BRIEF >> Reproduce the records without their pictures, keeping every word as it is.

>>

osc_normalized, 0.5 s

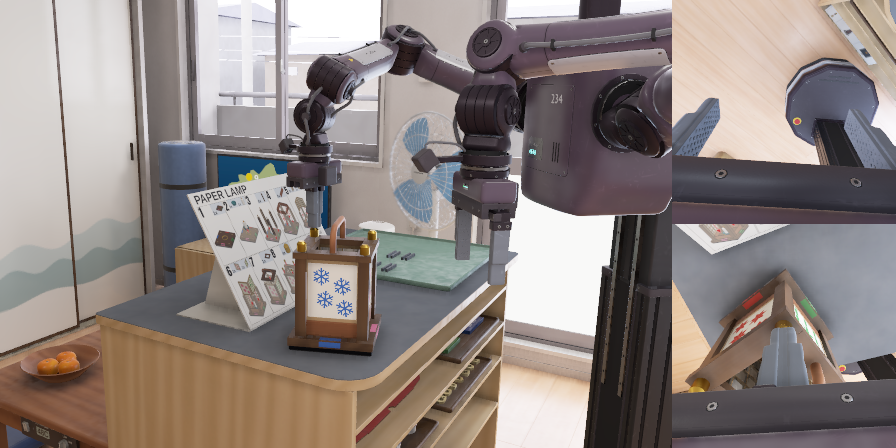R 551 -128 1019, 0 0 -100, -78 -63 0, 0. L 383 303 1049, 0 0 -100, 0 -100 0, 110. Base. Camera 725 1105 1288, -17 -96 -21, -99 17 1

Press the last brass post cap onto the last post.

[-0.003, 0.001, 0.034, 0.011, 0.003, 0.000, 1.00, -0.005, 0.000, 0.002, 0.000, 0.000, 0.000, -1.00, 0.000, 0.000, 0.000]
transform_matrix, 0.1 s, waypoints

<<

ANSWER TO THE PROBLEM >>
osc_normalized, 0.5 s

R 551 -128 1019, 0 0 -100, -78 -63 0, 0. L 383 303 1049, 0 0 -100, 0 -100 0, 110. Base. Camera 725 1105 1288, -17 -96 -21, -99 17 1

Press the last brass post cap onto the last post.

[-0.003, 0.001, 0.034, 0.011, 0.003, 0.000, 1.00, -0.005, 0.000, 0.002, 0.000, 0.000, 0.000, -1.00, 0.000, 0.000, 0.000]
transform_matrix, 0.1 s, waypoints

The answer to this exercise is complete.